Empieza un nuevo año y se renuevan los deseos. Aprender inglés, ir al gimnasio o dejar de fumar son los clásicos. Yo, que hice bachillerato de francés, que jamás he ido al gimnasio o practicado «punching-ball», y que ya le pongo los cuernos al ducados con otro electrónico, ambiciono para este año ser un gran demagogo al estilo de esos ministros que, en nuestro aconfesional país, aderezan sus políticas de credos propios orquestados por su Santa Madre Iglesia.

Gallardón, por ejemplo, dice, para acallar hasta las voces discrepantes de su partido en torno a su nueva ley sobre el aborto, que tendría un hijo con malformaciones. Y con gran demagogia -de tenerlo, lo tendría, pero no lo tiene- carga sobre la espalda de las mujeres el peso de sus creencias.

Sin embargo, mi demagogia es más agnóstica. La deseo, más que a él sus cejas, y no veo por qué no usarla ahora que, por tan extendida y eficaz, lo mismo la utiliza Alain Afflelou para vendernos tres gafas que Rajoy para, simplemente, vendernos. Por el mismo precio ambos han hecho que el padre, la madre y el abuelo lo vean todo más claro.

Parece de chiste, vivimos en España, que la única promesa que han cumplido de aquel programa político con el que ganaron las elecciones esté relacionada con la libertad de ser madre que tienen las mujeres y que encima haya sido «el verso suelto del PP» cual Gremlin político mojado cuando antaño se mostraba seco, quien lo haya hecho a través de una ley del aborto que fulmina la de plazos anterior y que, basada en supuestos, contempla la obligación para las mujeres hasta de tener un hijo malformado. Y si esto me parece grave, más, por recalcitrante, me parece la pérdida de autonomía moral de las mismas y su correspondiente traslación a otros agentes, supuestamente investidos de una «moral superior», convertidos en expertos del sufrimiento ajeno ya que las causas de la decisión de abortar deben ser corroboradas por dos médicos distintos más el que debe realizar el aborto. Debe pensar Gallardón que las mujeres son todas secuelas de la estirpe de la Eva primigenia, y por ello incapaces y débiles para decidir por sí mismas. Espero que muchos de mis colegas alcen su voz y, por su compromiso de conciencia con ellas, terminen en la cárcel si hace falta.

Este es el trasfondo de la política antiabortista de Gallardón.
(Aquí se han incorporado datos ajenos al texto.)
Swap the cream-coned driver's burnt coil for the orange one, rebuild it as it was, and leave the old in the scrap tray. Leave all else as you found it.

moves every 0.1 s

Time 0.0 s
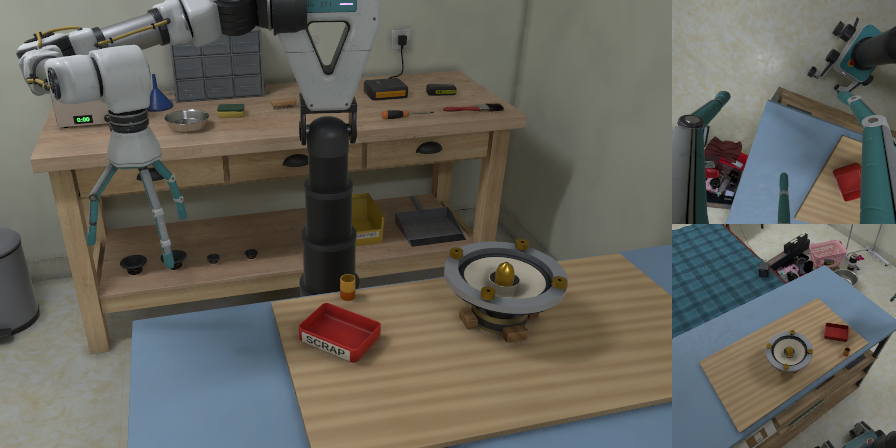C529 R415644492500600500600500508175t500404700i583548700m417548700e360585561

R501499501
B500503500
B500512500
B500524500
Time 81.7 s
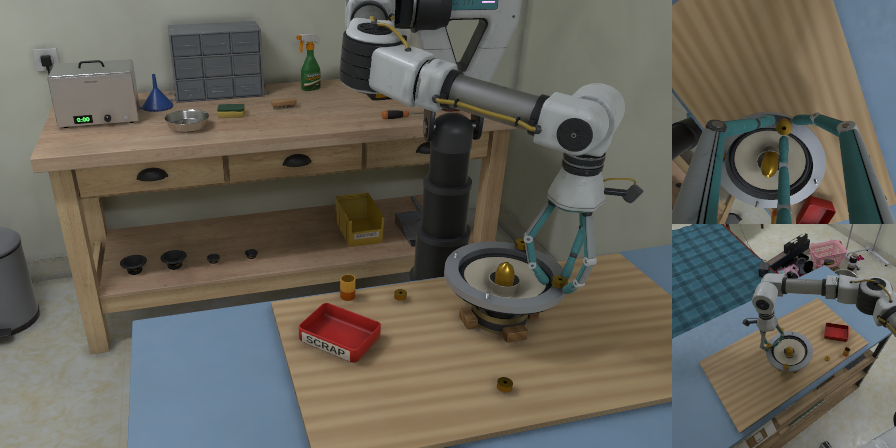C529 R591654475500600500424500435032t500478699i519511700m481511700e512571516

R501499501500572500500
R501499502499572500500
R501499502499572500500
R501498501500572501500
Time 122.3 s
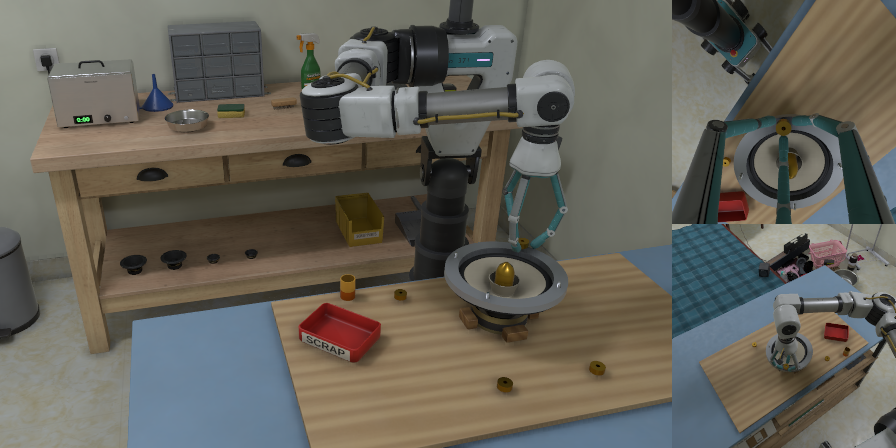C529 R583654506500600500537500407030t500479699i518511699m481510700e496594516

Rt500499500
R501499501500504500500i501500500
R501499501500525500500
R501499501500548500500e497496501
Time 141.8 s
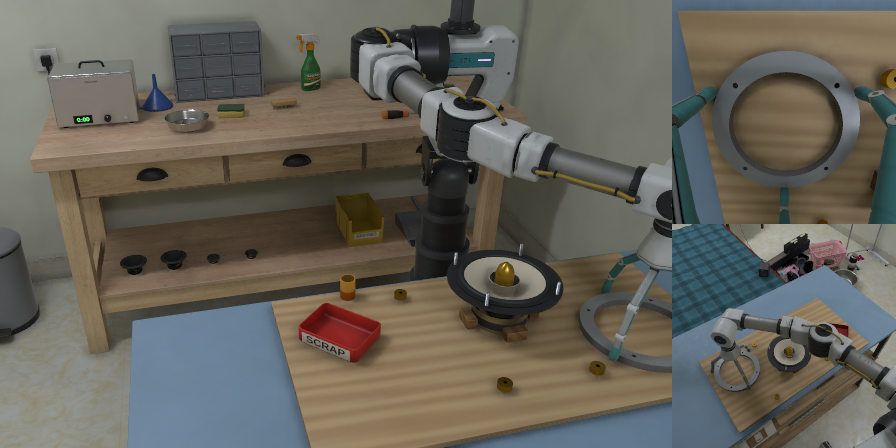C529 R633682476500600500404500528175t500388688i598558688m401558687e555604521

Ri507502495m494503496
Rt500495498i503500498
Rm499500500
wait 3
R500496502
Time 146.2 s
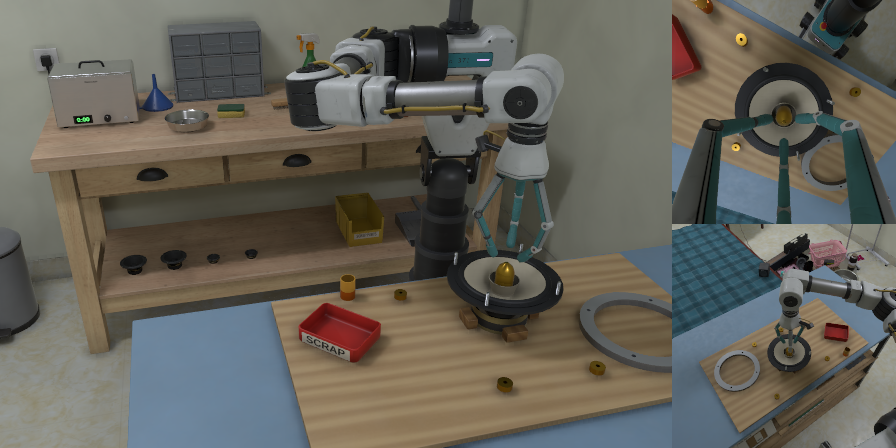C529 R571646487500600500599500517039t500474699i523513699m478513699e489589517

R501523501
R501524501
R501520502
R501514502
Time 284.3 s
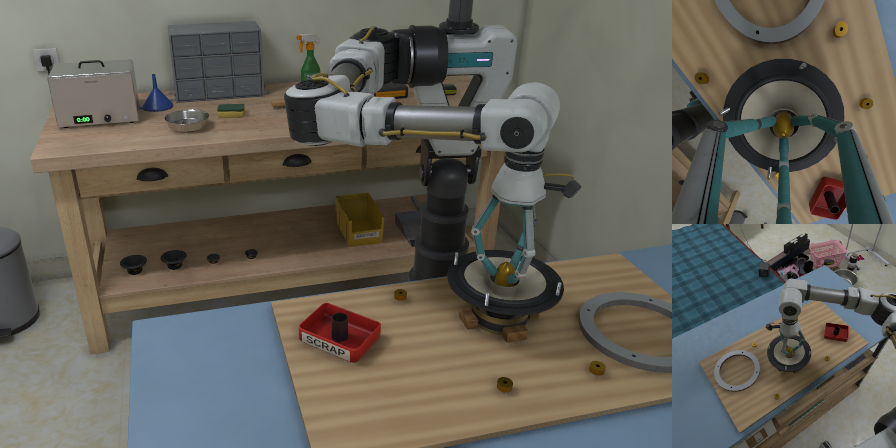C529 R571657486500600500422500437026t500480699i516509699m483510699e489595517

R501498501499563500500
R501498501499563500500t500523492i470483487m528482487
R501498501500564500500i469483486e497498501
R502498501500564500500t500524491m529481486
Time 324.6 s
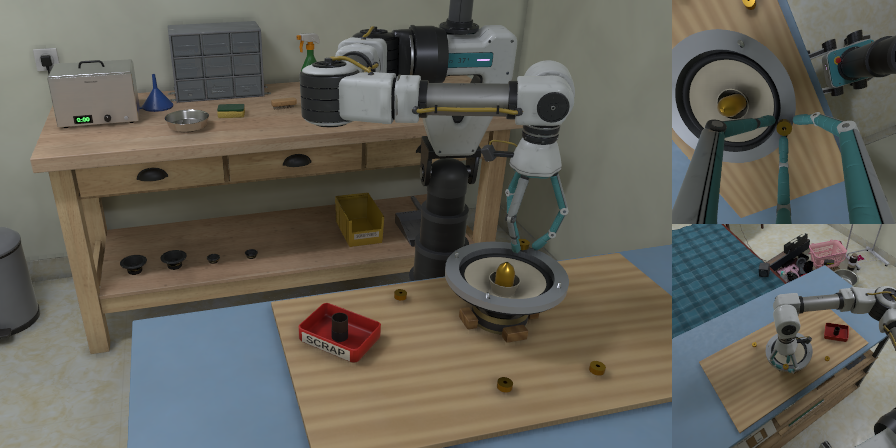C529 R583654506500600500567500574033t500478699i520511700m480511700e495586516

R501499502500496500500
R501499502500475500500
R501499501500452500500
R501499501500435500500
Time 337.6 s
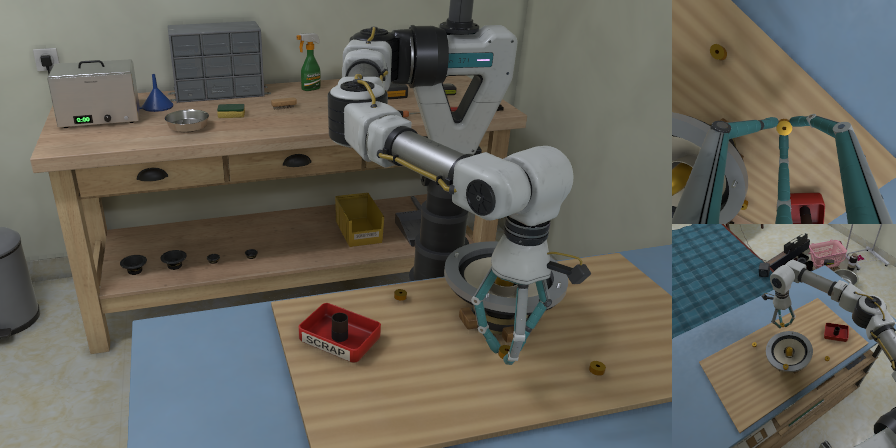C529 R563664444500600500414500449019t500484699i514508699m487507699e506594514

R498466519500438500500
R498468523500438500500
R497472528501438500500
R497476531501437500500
Eso es lo que reptaba en sus genes políticos mientras intentaba, hace tiempo, demostrársenos campechano, cosmopolita e igualitario, hasta repartiendo píldoras anticonceptivas postcoitales para, ahora, tras la transfiguración que le ha supuesto su ministerio, derramar sobre ellas su apostólica ideología. Así escudándose en el inexistente papel de víctima que atribuye a la mujer que ha decidido abortar, firma y rubrica su pensamiento sexista de base cristiana distinguiéndose por una doble actitud respecto de las mismas. Por un lado rotulándolas con un fuerte sentimiento de culpa intentando concienciarles de que el resultado de su debilidades carnales son propias de una condición que les inhabilita para decidir sobre su maternidad y su propio cuerpo, y por el otro, a través de la conciencia del pecado, ofrecerles una vía de redención tanto como de sumisión a la autoridad, política o médica, que debe dictaminar sobre sus acciones, su futuro y de cómo deben vivirlo.

No se entiende de otra forma. Detrás de su demagogia aparecen aquellos sentimientos beatos que todavía están asentados en la moral de parte de la ciudadanía española, que, si bien es capaz de comulgar libremente con lo que Dios manda, a través de Rouco y de toda la patulea estreñida que conforma su Conferencia Episcopal, es capaz también de generar una extraña relación sadomasoquista contra los que ni siquiera circulan por tal credo ni por el cristo que lo fundó. Resulta hilarante, una vez ojeada someramente su historia, que sea la Iglesia la que reivindique el don de la vida de forma definitiva e inviolable olvidando que sus dogmas siempre han estado envenados de muerte. Institución que siempre ha necesitado enemigos y hace tiempo lo encontró, también, entre las carnes y curvas de la mujer. De tal forma sexista, calenturienta y pajillera dictaminaron que ellos eran los elegidos mientras que ellas eran demonizadas como inmorales o malvadas.

Gallardón, arrodillado ante tal historia, es a la Iglesia lo que aquel gran médico egipcio de la antigüedad, llamado Iri, al culo. Este ostentaba la pomposa titulación de «Gran Guardián Real del ano» teniendo la importantísima tarea de cuidar de los orificios anales de sus superiores dejando a los del resto de mortales al albur de numerosas maniobras dolorosas impuestas por aquellos. Lo mismo me voy al gimnasio, o vuelvo a fumar. Por demagogia pura.